Pero volvamos a nuestro Juego de espera: a ese triángulo amoroso en el que compite la amistad con el amor y que desatará la tragedia, pero no por los celos, como se podría suponer de tan manido tópico, sino por el peso de la historia de un país condenado a no olvidar su pasado. La novela cobra vuelo y profundidad por el contexto en el que tiene lugar el relato amoroso, la convulsa Irlanda doblemente posbélica, pues mediado el pasado siglo no se ha cerrado la herida de la guerra civil ni la división que las dos guerras mundiales han producido en la sociedad. Pese a los miles de voluntarios irlandeses que se alistaron para luchar contra Alemania, el IRA siempre apostó por el lado de los enemigos de Inglaterra. Personajes clave de la novela como Rawsthorne, la propia Sue, Tim y sobre todo el viejo Sean Donahue en su estremecedora confesión final nos irán dibujando con admirable concisión los rasgos éticos y culturales de una sociedad en la que «se sabe todo lo que hay que saber de un hombre en cuanto se oye su apellido». Vayan algunas otras perlas: «¡Cuando ya no quedó nadie con quien pelear, vive Dios, luchamos entre nosotros!» o «Dicen que el tiempo es el gran sanador, pero no en Irlanda» o «Si los irlandeses se odian tanto entre sí, es por lo mucho que aman Irlanda» o «Los ingleses nos dieron nuestros mártires», entre los que no se encontraba precisamente Michael Collins...

A ese complejo contexto narrativo Powell añadirá otro ingrediente que raramente falla: la intriga, fundamentada aquí por un triple y brutal asesinato, lleno de reminiscencias bíblicas, que sacudirá la región un año antes de la llegada de Diarmuid O’Connell a la región de los lagos, a Colluncille, el imaginado topónimo donde el narrador sitúa la acción. Con ello suma a una historia amorosa enclavada en una sociedad convulsa una apasionante intriga policial que se resolverá en el tramo final del relato, y que evidentemente no revelaré pero de la que el autor nos va dando pistas suficientes para que el lector participe activamente en el proceso narrativo. No es tampoco casual a este respecto que se aluda en el capítulo II a los «dones esenciales para un buen investigador», proclamados por Sherlock Holmes.

Quedan en nuestra retina tras la lectura de la novela momentos de una delicadeza plena resueltos con una loable economía expresiva, tales como la entrega de Sue a su amado: «Fue a él por voluntad propia y ya solo estuvieron ellos dos en un mundo de niebla arremolinada». O momentos, a otro nivel narrativo, como el acertado despertar en paralelo desde lugares distintos de los componentes del triángulo amoroso al inicio del capítulo VIII o el instante anterior a la muerte del Rey, el venado real, que se

nos ofrece desde la perspectiva del hermoso animal: «Ahí estaba de nuevo el acre, sudoroso, aborrecible olor humano». De nuevo, pues, el respeto y la admiración por la naturaleza.

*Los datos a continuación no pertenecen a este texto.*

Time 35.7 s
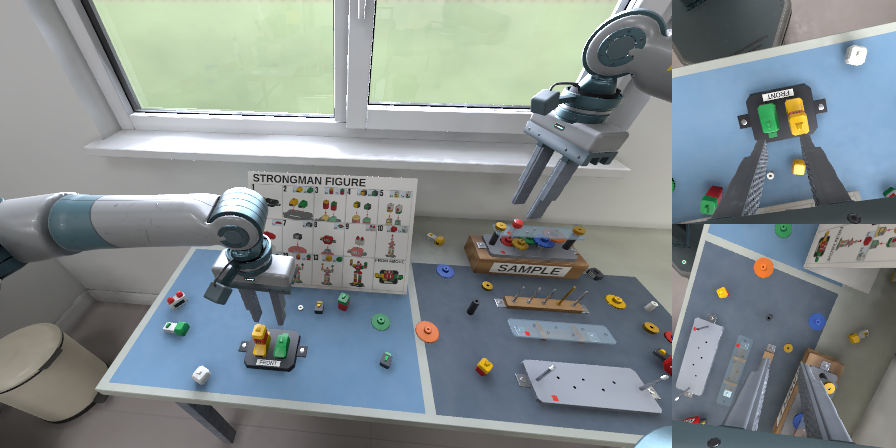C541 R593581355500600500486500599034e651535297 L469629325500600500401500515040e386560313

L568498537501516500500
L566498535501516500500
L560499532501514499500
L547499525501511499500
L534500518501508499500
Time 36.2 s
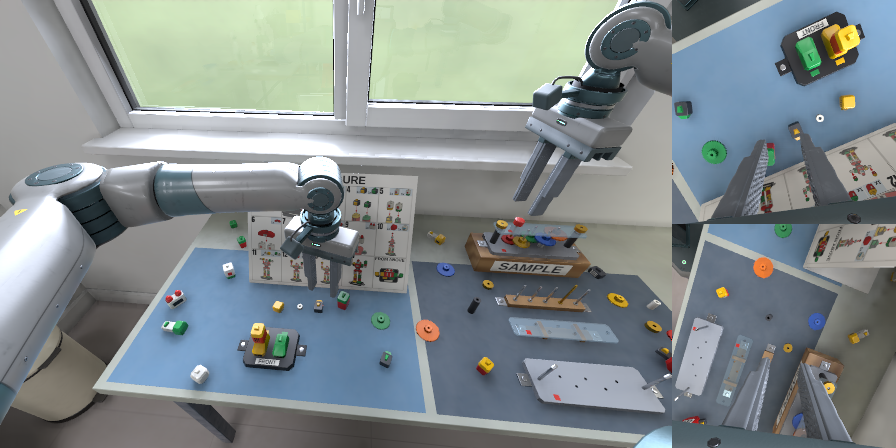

Asimismo, la reveladora escena del baile, que cuenta con el beneplácito del mismo Horacio –«Cuando se expulsa a la naturaleza a golpe de horca, ella suele encontrar el camino de vuelta» (Epístolas, I, 10, v. 24)–, momentos a los que cabe sumar el desgarrador y enigmático final –«¿Amigo o enemigo? ¿Es que esto no acabará nunca?», se pregunta Sue ante ese coche que se acerca– y, sobre todo, la aludida declaración del viejo Sean Donahue en el penúltimo capítulo, que emotivamente recoge la historia irlandesa desde sus mismas raíces en la voz de quien la sufrió y la sigue sufriendo en su propia vida.